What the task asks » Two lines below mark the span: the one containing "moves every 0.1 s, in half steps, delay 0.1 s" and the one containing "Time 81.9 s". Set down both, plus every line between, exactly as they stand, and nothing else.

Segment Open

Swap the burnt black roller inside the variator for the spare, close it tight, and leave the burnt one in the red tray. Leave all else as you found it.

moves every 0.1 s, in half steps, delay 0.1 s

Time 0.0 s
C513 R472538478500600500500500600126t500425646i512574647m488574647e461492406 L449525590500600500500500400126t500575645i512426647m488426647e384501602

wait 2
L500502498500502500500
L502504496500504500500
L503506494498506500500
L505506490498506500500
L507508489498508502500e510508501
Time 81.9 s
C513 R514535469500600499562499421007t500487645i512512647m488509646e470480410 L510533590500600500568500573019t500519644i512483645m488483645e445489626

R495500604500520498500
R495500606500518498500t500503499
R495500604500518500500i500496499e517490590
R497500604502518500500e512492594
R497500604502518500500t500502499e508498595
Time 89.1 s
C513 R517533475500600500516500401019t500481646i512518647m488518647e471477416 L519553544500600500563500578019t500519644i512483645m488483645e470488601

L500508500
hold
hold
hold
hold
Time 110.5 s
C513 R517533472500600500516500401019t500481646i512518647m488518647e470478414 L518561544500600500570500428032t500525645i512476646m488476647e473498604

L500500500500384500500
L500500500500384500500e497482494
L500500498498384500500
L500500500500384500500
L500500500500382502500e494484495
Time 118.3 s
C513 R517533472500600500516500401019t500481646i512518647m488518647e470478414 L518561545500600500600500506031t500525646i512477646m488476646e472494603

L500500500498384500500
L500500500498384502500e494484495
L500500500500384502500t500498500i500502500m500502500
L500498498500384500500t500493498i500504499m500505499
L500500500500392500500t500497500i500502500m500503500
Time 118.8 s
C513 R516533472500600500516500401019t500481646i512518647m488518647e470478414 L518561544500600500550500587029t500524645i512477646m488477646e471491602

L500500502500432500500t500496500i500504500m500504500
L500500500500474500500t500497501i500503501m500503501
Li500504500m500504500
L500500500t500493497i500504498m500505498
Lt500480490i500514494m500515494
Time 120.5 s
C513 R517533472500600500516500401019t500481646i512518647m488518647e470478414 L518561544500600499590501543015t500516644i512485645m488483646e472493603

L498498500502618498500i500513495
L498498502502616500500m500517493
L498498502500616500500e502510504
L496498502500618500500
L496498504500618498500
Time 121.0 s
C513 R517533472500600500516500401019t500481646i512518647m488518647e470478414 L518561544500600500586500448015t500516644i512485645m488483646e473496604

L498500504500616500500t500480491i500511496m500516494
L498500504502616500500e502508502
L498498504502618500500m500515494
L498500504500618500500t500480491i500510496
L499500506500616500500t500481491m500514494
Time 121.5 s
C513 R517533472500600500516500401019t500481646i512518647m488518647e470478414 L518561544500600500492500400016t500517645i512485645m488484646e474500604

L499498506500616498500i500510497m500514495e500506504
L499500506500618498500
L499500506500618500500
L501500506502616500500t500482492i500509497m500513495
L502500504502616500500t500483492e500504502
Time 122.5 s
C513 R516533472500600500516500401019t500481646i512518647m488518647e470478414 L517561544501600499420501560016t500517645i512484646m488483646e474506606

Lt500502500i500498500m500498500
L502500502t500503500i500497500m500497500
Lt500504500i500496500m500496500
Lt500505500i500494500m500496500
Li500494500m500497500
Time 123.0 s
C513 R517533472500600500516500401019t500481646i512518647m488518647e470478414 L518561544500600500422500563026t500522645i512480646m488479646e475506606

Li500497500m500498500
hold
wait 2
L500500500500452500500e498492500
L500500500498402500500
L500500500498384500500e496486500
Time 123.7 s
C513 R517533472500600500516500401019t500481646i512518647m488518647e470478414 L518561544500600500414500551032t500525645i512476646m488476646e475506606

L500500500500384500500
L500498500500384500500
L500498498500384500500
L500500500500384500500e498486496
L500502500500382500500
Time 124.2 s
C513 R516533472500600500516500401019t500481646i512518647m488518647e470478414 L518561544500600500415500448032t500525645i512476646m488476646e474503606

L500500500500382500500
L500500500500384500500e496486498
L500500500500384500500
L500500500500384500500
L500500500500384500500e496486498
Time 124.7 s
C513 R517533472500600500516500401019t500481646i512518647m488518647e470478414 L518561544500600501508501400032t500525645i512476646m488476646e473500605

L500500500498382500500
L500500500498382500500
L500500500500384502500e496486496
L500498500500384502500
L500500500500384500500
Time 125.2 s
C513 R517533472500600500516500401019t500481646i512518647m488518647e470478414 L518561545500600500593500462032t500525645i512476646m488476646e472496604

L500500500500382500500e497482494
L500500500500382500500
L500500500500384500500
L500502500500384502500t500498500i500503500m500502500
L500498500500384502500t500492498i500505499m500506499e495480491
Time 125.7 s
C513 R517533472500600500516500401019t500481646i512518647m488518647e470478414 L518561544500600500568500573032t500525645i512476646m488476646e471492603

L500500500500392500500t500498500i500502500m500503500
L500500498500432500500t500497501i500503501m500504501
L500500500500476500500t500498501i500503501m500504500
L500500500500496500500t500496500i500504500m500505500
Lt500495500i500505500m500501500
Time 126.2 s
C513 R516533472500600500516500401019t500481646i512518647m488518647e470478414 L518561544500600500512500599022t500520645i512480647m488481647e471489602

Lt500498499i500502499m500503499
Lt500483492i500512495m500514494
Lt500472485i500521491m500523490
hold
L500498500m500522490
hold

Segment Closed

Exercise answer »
moves every 0.1 s, in half steps, delay 0.1 s

Time 0.0 s
C513 R472538478500600500500500600126t500425646i512574647m488574647e461492406 L449525590500600500500500400126t500575645i512426647m488426647e384501602

wait 2
L500502498500502500500
L502504496500504500500
L503506494498506500500
L505506490498506500500
L507508489498508502500e510508501
Time 81.9 s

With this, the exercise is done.